In six years, we shipped nearly 65,000 magazines around the globe, amplifying the voices of over 500 contributing artists, writers, and photographers. It’s difficult to express the impact of these numbers, but within them were several firsts. For so many of you, Hello Mr. was the first LGBTQ magazine you ever owned. For others, we had the honor of making your publishing debut. And to anyone that encountered something new within themself because of a story that we published, I am immensely grateful. This exposure to possibility and of new discoveries has always been the magic of Hello Mr.
So, it’s with tremendous pride that I tell you that the 10th issue of Hello Mr. will be our last.
Whether you contributed or consumed it, the content we produced, issue after issue, amounted to something truly powerful. I can’t thank you enough for believing in it unconditionally. The world we live in today is a very different place than the one that originally afforded me the space to subvert gay media through a branding exercise. "Marriage can wait" meant something different in 2012 than it does now. After six dedicated years pushing our queer stories forward, I’ve learned a few things about my place in this conversation. When I came out a decade ago, for instance, I could have never imagined that my visibility, the thing I feared most, would become such a powerful form of activism.
While this decision hasn’t been easy, what I set out to accomplish, happened. And I know that the impact of Hello Mr. will continue to carry on through the influence it’s had on each of you. You, and the sense of empowerment you feel in reading a magazine like ours — make me hopeful.

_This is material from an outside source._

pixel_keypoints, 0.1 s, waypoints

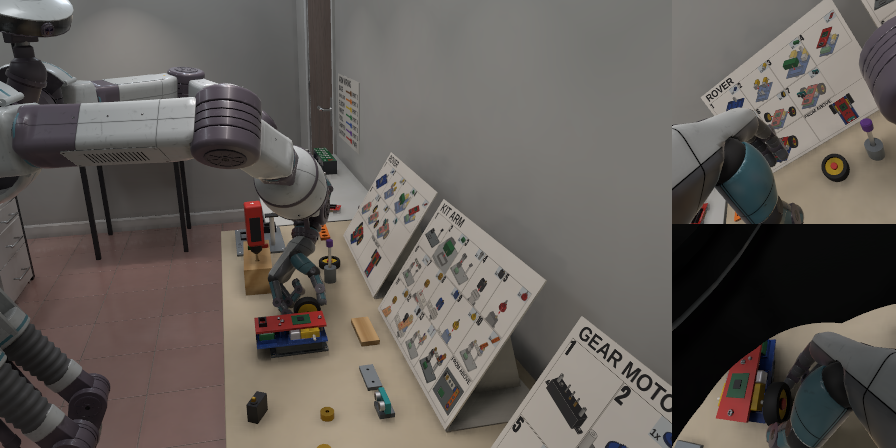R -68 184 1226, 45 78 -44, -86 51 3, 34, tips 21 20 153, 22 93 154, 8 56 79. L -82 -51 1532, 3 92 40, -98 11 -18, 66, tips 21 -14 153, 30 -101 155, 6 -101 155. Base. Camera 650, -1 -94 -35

And that hopefulness is no doubt a consequence of this 10th and final issue. Like our cover mister Olly Alexander’s future-focused artistic practice, many of the themes in this issue are a projection of a better queer future: the out of this world truth-telling of astrologer Chani Nicholas and the visionary outlook on the modeling industry of New Pandemics. Then there are those which comment on the future, by way of looking at the past, like Jacob Tobia’s harrowing tale of navigating the gay world as a genderqueer person, Jim Parsons’ honoring of the AIDS epidemic, Savage Grace and Swoon screenwriter/director Tom Kalin’s tale of resistance through the years, or Tom Capelonga’s survey of queer pop culture in the 20th century.
Looking back helps move us forward. Decades of various kinds of activism paved a way for me to make the most of the chance I was given. Now, it’s up to you to continue defining the future you want to live in. You already know what’s possible, so trust yourself and manifest that shit already! I’ll be seeing you.